GlobalData discuss the consequences of the EU referendum
Posted: 23 June 2016 | | No comments yet
The company says for the healthcare industry to thrive in the event of the UK leaving the EU, the country would need to adopt a uniquely British approach…
The outcome of today’s EU referendum will have major consequences for the country’s pharmaceutical and medical device sectors, according to research and consulting firm GlobalData.
The company says for the healthcare industry to thrive in the event of the UK leaving the EU, the country would need to adopt a uniquely British approach.
The company’s latest whitepaper states that for the pharmaceutical and medical device industries, a vote to leave – also known as Brexit – would have significant consequences in five key areas, namely regulatory impacts, research and development, access to talent, intellectual property rights, and market access.
For manufacturers, the most immediate impact would be on the area of drug and device regulation, as a Brexit vote would be followed by a series of negotiations lasting two years.
“Given the time scales that life sciences operate, to suddenly enter a two-year negotiation process doesn’t sound like a long time, and that uncertainty makes the monetizing of investments appear more risky,” says David Shaw, GlobalData’s Chief Operating Officer.
Life science accounts for revenue of over $80 billion
Life science, including pharmaceuticals and medical devices, is a critical element of the UK economy, accounting for over 180,000 jobs and revenue of over $80 billion, according to UK Trade and Investment.
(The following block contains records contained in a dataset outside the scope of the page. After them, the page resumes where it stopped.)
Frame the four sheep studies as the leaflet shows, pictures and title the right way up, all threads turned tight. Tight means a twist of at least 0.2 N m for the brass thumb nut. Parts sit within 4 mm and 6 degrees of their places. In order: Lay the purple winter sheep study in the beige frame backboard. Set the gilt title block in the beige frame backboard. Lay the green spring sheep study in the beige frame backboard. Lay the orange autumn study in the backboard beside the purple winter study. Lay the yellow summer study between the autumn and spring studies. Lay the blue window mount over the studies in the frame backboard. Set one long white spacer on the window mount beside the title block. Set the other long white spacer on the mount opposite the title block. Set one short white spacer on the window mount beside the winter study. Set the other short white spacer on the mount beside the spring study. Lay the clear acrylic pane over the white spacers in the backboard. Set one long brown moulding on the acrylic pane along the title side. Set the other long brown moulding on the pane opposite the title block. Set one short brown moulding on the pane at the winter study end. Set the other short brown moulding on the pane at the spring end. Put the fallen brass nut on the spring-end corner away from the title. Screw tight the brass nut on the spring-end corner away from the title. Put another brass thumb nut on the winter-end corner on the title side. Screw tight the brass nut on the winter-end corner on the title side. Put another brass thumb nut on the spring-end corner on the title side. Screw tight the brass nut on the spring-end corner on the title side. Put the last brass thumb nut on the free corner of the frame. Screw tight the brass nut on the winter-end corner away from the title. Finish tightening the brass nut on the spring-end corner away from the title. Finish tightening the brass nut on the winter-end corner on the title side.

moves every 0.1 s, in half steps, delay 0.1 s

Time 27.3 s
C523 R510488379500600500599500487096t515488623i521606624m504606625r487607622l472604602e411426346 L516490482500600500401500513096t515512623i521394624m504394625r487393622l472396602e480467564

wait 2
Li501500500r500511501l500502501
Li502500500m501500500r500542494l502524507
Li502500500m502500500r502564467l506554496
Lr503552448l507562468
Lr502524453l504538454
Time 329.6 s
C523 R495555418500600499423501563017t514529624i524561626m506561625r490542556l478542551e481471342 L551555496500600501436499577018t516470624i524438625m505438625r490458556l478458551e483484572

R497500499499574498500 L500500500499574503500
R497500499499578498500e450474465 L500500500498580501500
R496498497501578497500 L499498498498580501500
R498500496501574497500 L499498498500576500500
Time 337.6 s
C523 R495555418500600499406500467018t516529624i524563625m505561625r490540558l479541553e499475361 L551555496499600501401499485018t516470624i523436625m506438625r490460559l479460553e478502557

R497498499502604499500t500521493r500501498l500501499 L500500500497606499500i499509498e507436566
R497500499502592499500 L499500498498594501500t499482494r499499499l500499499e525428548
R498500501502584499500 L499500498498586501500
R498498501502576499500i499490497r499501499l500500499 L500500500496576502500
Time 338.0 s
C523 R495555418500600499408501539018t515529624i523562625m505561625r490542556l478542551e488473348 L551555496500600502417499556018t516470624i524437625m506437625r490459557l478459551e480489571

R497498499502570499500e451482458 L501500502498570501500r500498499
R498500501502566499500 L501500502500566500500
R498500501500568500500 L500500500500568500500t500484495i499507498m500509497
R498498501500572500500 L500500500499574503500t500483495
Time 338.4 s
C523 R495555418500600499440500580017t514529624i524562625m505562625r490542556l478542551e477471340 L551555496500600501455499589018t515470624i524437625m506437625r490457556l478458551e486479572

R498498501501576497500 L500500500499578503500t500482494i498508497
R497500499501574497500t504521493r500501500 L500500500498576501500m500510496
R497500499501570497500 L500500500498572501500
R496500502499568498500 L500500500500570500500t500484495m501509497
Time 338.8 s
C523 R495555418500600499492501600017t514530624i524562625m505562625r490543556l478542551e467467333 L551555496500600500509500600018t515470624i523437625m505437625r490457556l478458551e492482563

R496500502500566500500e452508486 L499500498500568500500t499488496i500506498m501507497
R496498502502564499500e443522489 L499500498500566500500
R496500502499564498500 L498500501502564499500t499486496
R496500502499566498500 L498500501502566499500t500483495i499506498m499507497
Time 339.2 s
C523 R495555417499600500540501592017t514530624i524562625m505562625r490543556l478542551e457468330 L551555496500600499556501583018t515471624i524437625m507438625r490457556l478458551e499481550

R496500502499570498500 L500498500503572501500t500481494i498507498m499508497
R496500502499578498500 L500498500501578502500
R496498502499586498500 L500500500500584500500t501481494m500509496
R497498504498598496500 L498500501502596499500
There are numerous potential ramifications of a Brexit vote for the healthcare sector, the company says. For example, the European Medicines Agency (EMA), which is headquartered in the UK, is likely to be swiftly relocated to the EU. There also may be immediate disruption of the regulation of existing medicines, let alone drugs in development.
“If the UK exits the EU, pharma companies could even exclude the UK when assessing commercial potential of drugs due to the much higher access hurdle. Instead, they might choose to focus more on the remaining EU, and treat the UK as an isolated country,” says Sean Hu, Ph.D., MBA, GlobalData’s Senior Vice President & Head of Consulting.
Despite the possible drawbacks of a Brexit vote, GlobalData believes the pharmaceutical industry could still thrive. However, the UK would need to follow a different path from the likes of Switzerland, Canada and Israel, and establish a uniquely British solution.
However, a close vote to remain may also produce domestic changes and lead to regional variations in corporation tax. As the major life sciences industry clusters in the UK are in the south east of England, south Wales and the central belt of Scotland, allowing regions of the UK to vary corporation tax could firm up and expand these regions of excellence.
GlobalData concludes that while it is difficult to envisage a positive outcome for the UK pharmaceutical industry in the event of Brexit, a close vote to remain may in fact provide a driver for great positive change in the industry.